Rom-coms tend to have a bit of a bad reputation. They’re associated with women dragging their boyfriends to watch another generic movie, probably starring Sandra Bullock, when the men would rather watch the latest Marvel adventure. 

Everything about the above association is misogynistic and frankly, kind of underestimates men and their tastes. True, most romantic comedies are marketed towards women and  focus on women, but then again, with roles for women in decline, you got to give us something at least. 

Last month, we reported that a fourth Bridget Jones film would begin production in May, while Anyone But You, starring Sydney Sweeney and Glen Powell, has exceeded all expectations at the global box office since its late December release date. 

It begs the question: are we entering a new era of romantic comedies? And more importantly, are they getting better? 

anyone but you (1)
Credit: Sony Pictures

Anyone But You received mixed reviews from critics. Reviewers found the traditional narrative a little dull, but many praised the chemistry and energy of both Powell and Sweeney. In the UK, there were no press screenings for the film and members of the press only saw it if they managed to nab a highly sought-after junket slot with the talent. 

At the time of writing, Anyone But You has still managed to gross just shy of $200 million at the global box office. Considering the film was made for only $25 million, that’s a pretty hefty profit. It seems that if you cast two incredibly magnetic, talented actors as lovers, people will show up to watch that. 

Last year, Pixar released their first romantic comedy, Elemental. The film was initially considered a failure at the box office after a slow start, but Peter Sohn’s delightful and sweet animation proved successful in the long run, as we wrote here. The film follows two elements, Wade (water) and Ember (fire), who seem like an unlikely couple but the two connect and there’s an undeniable spark between them despite their obvious differences.

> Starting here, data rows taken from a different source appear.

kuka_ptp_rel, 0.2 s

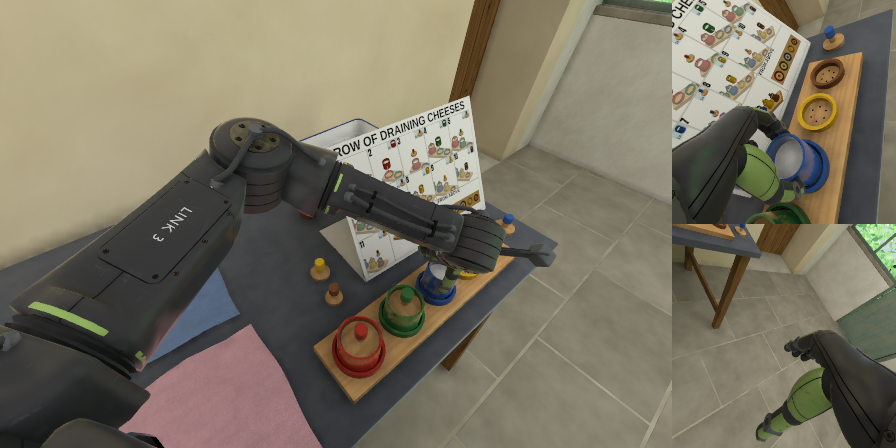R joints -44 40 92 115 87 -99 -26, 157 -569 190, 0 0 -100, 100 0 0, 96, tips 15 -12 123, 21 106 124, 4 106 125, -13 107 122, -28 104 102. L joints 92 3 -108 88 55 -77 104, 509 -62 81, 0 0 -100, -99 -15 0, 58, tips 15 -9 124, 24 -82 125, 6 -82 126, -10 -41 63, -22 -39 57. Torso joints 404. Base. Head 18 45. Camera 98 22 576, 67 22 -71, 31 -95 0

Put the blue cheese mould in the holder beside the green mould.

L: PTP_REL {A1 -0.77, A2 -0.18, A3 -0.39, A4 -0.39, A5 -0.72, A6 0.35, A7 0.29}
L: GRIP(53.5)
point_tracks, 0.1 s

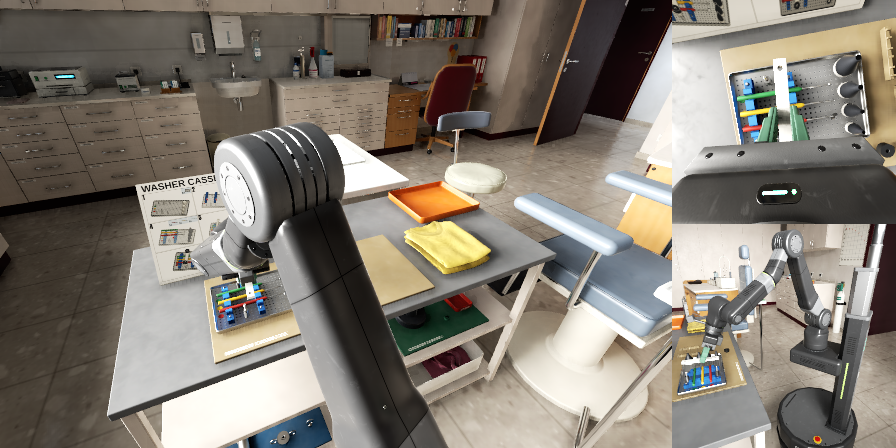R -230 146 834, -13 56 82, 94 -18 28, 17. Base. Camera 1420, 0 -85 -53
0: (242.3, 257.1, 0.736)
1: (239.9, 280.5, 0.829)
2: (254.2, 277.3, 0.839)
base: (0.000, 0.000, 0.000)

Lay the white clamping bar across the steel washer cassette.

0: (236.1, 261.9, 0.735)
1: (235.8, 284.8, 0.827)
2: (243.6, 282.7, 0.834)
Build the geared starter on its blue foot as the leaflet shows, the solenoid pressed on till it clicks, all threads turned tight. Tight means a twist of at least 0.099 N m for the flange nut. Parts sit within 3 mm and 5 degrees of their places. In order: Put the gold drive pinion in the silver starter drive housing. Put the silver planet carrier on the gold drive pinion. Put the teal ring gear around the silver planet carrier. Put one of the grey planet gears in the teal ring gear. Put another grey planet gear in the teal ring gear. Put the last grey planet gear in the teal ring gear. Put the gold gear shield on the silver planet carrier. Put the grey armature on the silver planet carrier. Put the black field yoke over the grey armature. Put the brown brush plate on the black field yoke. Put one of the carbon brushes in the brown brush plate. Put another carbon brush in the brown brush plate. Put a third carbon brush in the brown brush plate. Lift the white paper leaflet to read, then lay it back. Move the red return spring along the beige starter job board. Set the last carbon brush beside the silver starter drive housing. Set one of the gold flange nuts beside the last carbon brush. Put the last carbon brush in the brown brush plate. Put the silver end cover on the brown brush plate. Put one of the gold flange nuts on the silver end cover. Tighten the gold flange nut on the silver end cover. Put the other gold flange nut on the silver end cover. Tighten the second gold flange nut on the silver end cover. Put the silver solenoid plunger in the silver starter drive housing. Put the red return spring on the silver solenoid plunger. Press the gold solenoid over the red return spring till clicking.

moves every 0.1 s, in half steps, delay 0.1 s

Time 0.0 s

Also released last year, Red, White And Royal Blue adapted a popular book into a film, which we put on the cover of Film Stories magazine last year. We’re still getting frustratingly few romantic comedies centred on queer stories, and from that perspective, Red, White And Royal Blue was a breath of fresh air. It was a traditional love story, told from a completely new perspective, which made it feel brand new. 

Rye Lane
Credit: Searchlight

And who could forget Rye Lane, one of 2023’s best, if somewhat overlooked films? The film recently won Best Breakthrough Performance at the British Independent Film Awards for Vivian Oparah for her work. Set in the vibrant South London, it was like a soothing salve in a year that was dominated by news of endless layoffs and Warner Bros shelving films left, right and centre. 

The fourth Bridget Jones film heading into production initially had me scratching my head. My immediate reaction was, aren’t we past this particular flavour of feminism? Back in 2001, we were asked to sincerely believe that Renée Zellweger’s Bridget was ugly and fat. Sure, Bridget Jones’ Diary included many deeply relatable scenes, and lots of us struggle with our body image, but in 2024, Bridget Jones’ Diary does feel dated. However, the film was refreshingly frank in its approach to sex, as was Helen Fielding’s original book. Bridget simply wanted a good shag and really, don’t we all? 

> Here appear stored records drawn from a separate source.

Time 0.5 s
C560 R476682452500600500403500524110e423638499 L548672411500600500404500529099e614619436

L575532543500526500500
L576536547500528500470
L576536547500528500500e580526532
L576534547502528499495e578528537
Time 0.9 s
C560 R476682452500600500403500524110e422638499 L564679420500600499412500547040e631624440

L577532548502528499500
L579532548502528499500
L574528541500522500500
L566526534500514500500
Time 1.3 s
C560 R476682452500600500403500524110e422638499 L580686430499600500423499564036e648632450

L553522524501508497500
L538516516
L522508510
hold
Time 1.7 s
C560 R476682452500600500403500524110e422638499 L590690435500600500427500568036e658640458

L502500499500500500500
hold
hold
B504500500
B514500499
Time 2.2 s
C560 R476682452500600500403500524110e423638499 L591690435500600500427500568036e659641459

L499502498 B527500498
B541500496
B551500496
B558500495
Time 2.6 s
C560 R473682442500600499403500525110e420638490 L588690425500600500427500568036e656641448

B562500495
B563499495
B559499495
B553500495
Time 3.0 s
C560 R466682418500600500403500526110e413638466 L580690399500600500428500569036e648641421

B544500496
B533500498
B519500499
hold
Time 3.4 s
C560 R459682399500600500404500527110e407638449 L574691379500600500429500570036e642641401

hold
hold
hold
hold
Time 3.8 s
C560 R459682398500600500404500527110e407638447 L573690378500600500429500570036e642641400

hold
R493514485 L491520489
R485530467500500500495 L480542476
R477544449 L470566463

Bridget Jones’ Diary and its two sequels still catered to the dated idea that Bridget needed to end up with a man, whether that was Colin Firth’s Mark, Hugh Grant’s delightfully sleazy Daniel Cleaver or in the third film, Patrick Dempsey’s dashing Jack. She wouldn’t be happy or whole without a man to call her own at the end of each film, which felt reductive then and definitely feels reductive now. 

bridget jones diary
Credit: Universal Pictures

The fourth film now has a chance to do something truly revolutionary. I haven’t read the novel the film is said to be based on, but it looks like the film will follow Bridget as she once again enters the dating pool, this time as a fifty-something single mother. 

Hopefully, she’s still after a good shag. There’s not a whole lot of romantic comedies that focus on women past the age of 50 and even fewer that focus on those women having sex. Your usual romantic comedy protagonists are young, conventionally beautiful and very much cis-gendered. Granted, the genre relies heavily on providing the audience with a fantasy of sorts, but it could do with some variation.  

And Just Like That…, HBO’s sequel series to the iconic, but deeply problematic Sex And The City, recently wasted an opportunity to apply the same formula that made the original series so everlasting and popular to its characters decades later. At the beginning of season one, Carrie Bradshaw (still played by Sarah Jessica Parker) loses her husband, Mr Big (Chris Noth) to a heart attack. 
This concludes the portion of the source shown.